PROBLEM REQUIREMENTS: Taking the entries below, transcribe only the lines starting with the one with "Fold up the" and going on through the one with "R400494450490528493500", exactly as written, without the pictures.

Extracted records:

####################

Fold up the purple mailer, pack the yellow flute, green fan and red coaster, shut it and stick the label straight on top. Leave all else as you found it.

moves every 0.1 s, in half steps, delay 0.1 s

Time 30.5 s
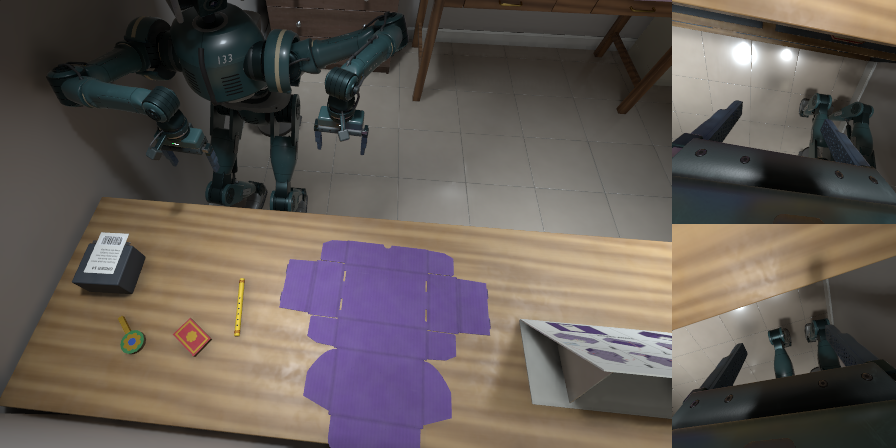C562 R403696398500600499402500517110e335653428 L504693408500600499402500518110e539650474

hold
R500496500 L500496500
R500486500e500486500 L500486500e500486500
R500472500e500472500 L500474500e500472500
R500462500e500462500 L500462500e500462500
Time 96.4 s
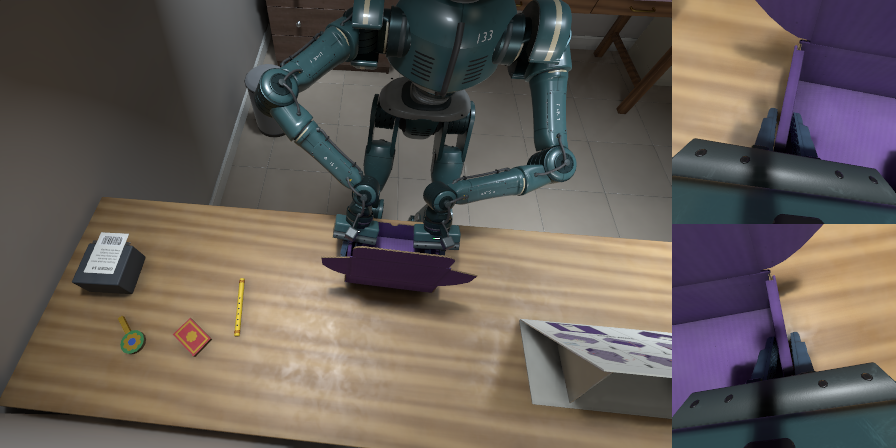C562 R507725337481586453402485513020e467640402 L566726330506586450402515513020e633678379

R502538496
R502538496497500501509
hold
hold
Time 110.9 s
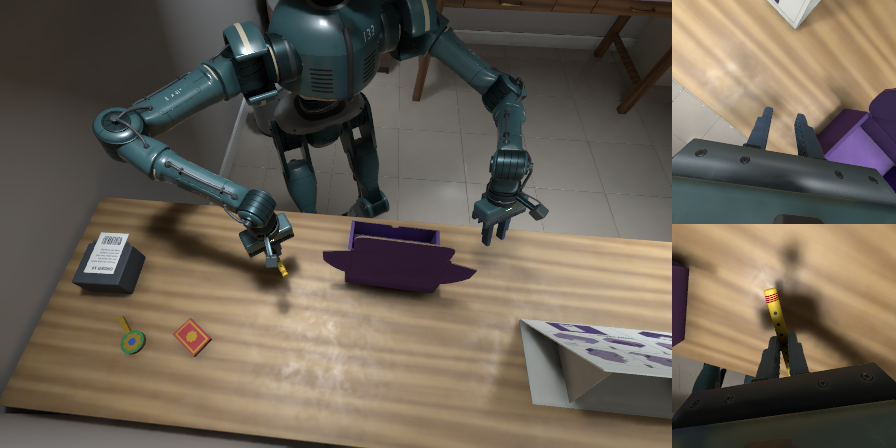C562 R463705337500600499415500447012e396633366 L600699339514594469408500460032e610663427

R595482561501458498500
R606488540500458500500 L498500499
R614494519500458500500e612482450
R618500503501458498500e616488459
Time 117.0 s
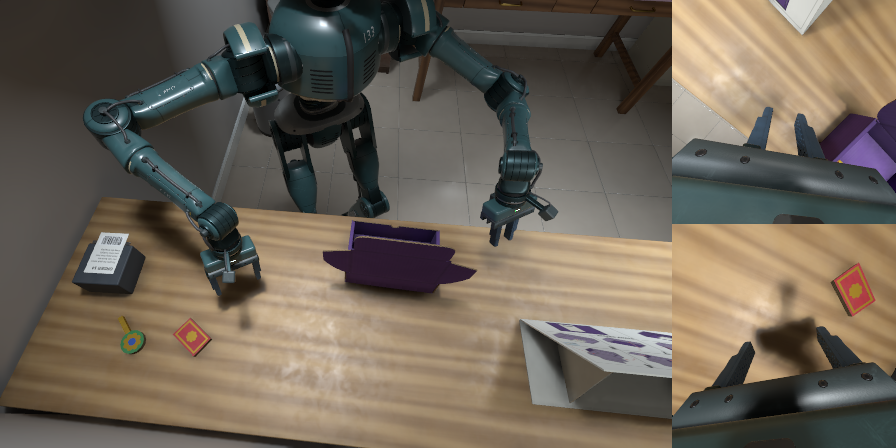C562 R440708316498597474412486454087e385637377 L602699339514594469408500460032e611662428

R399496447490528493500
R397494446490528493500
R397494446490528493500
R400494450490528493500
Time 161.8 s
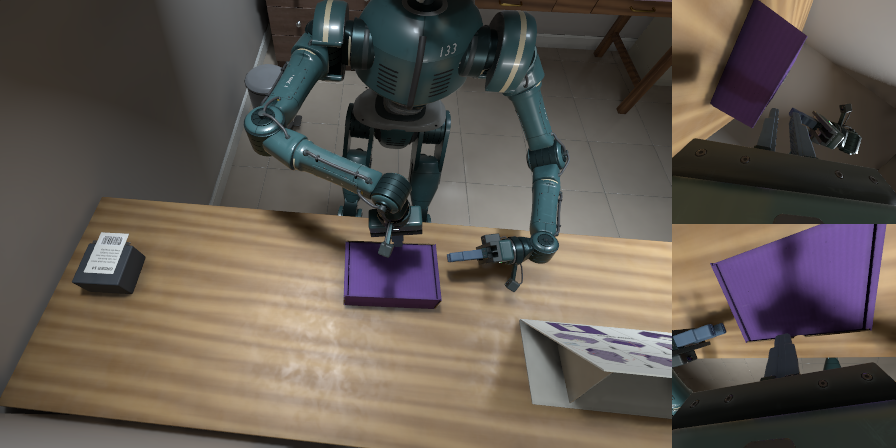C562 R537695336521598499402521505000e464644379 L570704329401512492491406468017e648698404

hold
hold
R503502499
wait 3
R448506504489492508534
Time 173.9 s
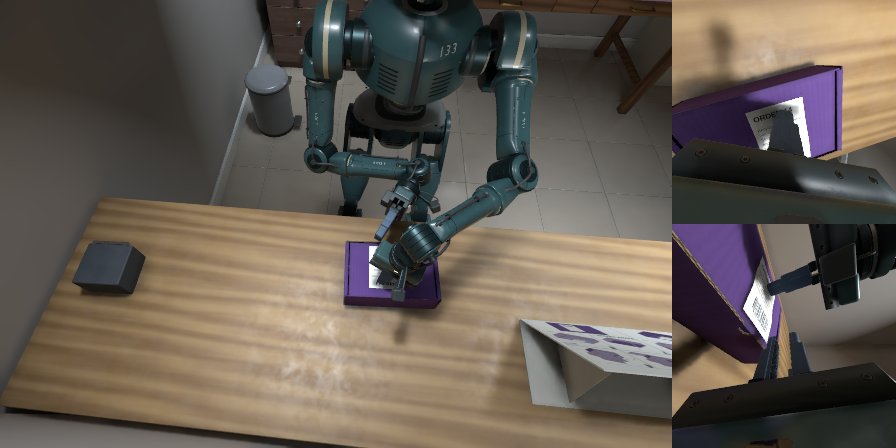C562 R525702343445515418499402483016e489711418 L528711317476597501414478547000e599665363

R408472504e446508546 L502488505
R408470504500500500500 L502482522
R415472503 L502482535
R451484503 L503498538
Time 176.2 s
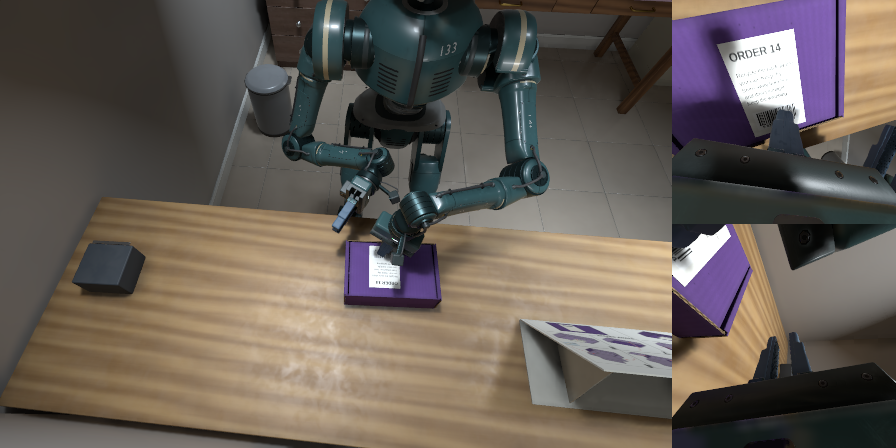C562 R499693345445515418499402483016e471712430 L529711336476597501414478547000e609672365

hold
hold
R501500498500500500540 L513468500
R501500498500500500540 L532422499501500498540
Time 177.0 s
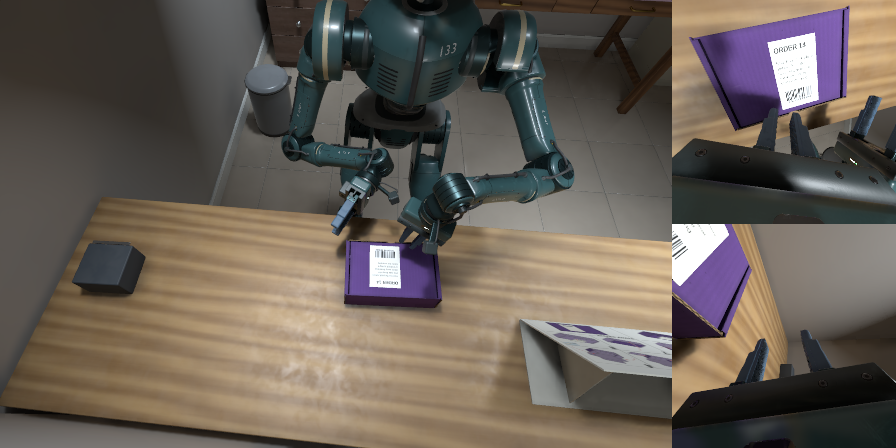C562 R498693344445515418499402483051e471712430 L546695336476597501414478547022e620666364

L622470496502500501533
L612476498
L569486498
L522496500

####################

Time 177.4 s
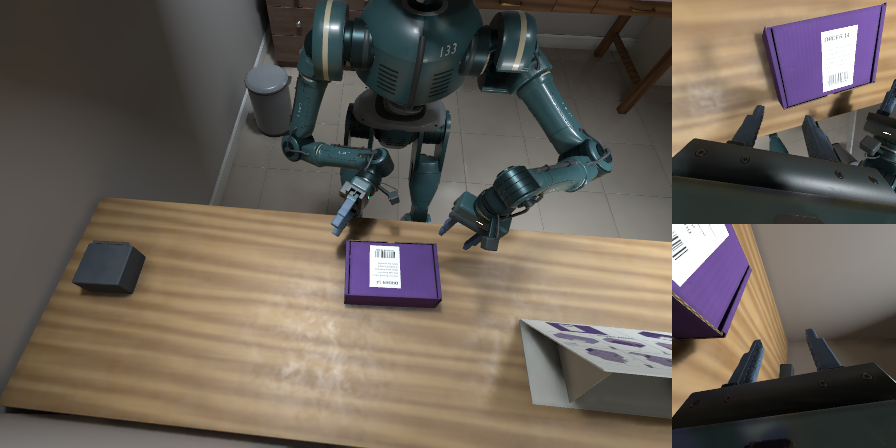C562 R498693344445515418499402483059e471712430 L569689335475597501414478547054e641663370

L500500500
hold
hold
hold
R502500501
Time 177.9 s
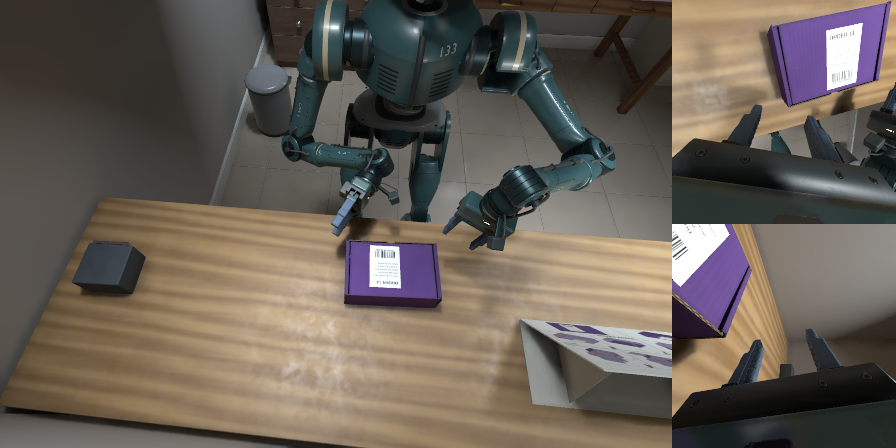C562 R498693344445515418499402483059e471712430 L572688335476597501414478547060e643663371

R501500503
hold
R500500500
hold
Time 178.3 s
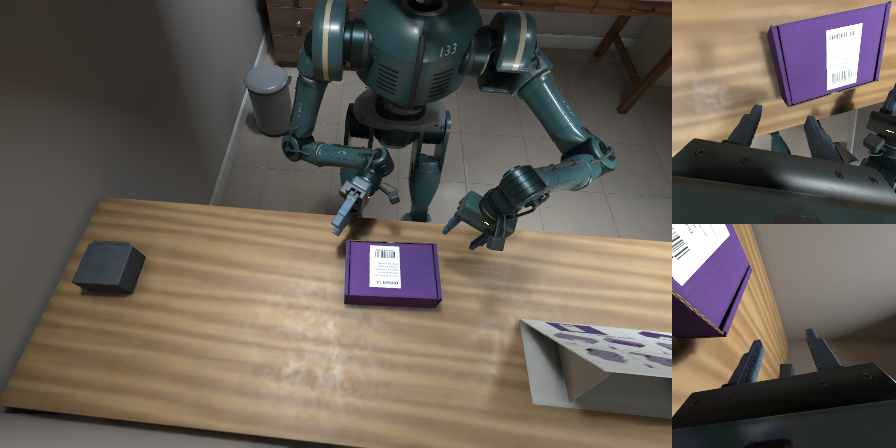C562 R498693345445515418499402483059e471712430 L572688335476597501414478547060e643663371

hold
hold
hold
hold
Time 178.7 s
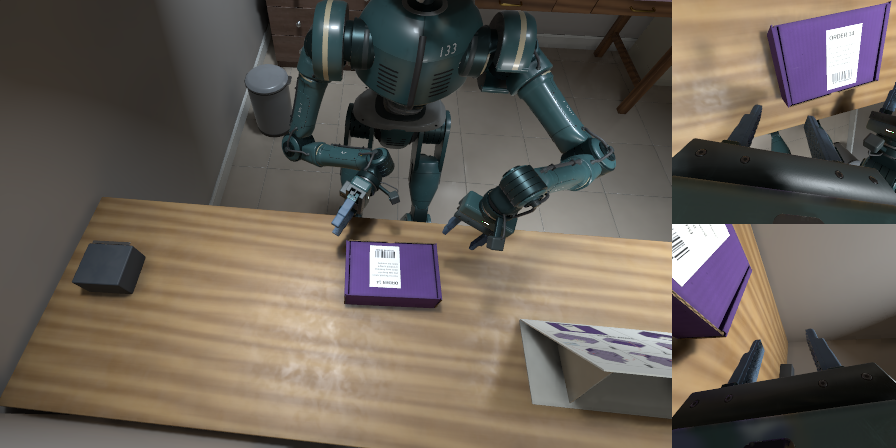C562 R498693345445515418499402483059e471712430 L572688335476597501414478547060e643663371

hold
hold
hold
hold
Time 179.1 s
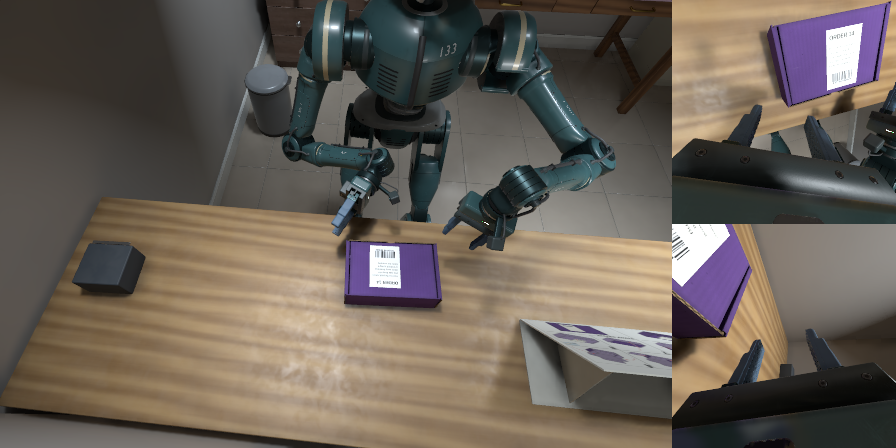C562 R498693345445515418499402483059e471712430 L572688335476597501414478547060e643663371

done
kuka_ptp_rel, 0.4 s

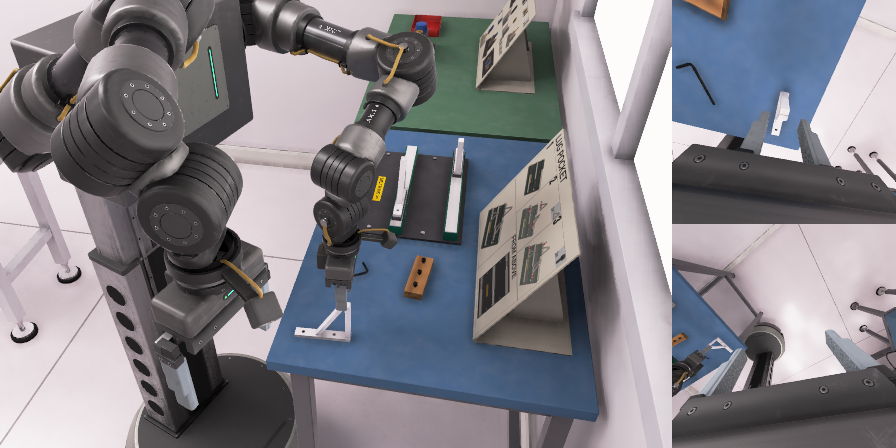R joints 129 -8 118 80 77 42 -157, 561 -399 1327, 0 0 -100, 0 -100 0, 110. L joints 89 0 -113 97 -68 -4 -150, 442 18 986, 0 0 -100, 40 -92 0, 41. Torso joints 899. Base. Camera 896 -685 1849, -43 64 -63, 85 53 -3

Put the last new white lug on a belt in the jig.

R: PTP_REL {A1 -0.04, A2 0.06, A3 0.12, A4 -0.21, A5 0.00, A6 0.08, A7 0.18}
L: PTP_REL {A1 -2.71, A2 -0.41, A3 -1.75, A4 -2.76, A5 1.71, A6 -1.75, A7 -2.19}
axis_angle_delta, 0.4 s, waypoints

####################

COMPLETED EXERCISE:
Fold up the purple mailer, pack the yellow flute, green fan and red coaster, shut it and stick the label straight on top. Leave all else as you found it.

moves every 0.1 s, in half steps, delay 0.1 s

Time 30.5 s
C562 R403696398500600499402500517110e335653428 L504693408500600499402500518110e539650474

hold
R500496500 L500496500
R500486500e500486500 L500486500e500486500
R500472500e500472500 L500474500e500472500
R500462500e500462500 L500462500e500462500
Time 96.4 s
C562 R507725337481586453402485513020e467640402 L566726330506586450402515513020e633678379

R502538496
R502538496497500501509
hold
hold
Time 110.9 s
C562 R463705337500600499415500447012e396633366 L600699339514594469408500460032e610663427

R595482561501458498500
R606488540500458500500 L498500499
R614494519500458500500e612482450
R618500503501458498500e616488459
Time 117.0 s
C562 R440708316498597474412486454087e385637377 L602699339514594469408500460032e611662428

R399496447490528493500
R397494446490528493500
R397494446490528493500
R400494450490528493500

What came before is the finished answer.